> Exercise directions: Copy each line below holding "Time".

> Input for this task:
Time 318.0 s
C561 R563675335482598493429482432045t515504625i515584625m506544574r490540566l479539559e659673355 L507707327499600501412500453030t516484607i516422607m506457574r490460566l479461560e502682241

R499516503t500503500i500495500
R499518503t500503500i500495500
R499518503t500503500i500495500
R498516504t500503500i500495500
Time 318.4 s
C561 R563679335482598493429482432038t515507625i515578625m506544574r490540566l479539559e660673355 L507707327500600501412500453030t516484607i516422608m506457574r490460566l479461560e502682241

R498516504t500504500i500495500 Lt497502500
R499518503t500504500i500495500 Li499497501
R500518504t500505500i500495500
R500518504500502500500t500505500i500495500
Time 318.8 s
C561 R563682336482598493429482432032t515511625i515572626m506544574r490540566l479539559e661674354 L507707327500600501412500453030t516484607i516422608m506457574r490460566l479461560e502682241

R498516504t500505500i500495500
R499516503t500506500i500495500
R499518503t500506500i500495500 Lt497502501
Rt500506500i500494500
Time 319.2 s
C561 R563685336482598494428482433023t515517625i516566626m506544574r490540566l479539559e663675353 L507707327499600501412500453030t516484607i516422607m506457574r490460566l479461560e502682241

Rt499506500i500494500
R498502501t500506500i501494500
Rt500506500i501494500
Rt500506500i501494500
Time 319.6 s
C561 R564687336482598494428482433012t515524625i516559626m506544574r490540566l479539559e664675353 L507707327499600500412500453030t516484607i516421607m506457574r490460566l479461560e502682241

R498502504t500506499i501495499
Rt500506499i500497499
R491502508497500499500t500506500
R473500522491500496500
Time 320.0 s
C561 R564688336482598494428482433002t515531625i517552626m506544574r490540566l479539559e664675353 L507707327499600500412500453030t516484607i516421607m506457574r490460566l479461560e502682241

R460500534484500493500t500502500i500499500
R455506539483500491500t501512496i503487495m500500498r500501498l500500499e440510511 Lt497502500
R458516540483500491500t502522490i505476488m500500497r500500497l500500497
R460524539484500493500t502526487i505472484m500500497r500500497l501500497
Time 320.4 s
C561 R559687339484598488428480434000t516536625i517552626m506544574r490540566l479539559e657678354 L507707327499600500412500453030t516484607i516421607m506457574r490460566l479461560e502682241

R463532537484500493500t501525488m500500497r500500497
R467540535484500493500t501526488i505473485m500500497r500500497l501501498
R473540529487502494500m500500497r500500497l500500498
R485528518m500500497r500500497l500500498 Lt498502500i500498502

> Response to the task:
Time 318.0 s
Time 318.4 s
Time 318.8 s
Time 319.2 s
Time 319.6 s
Time 320.0 s
Time 320.4 s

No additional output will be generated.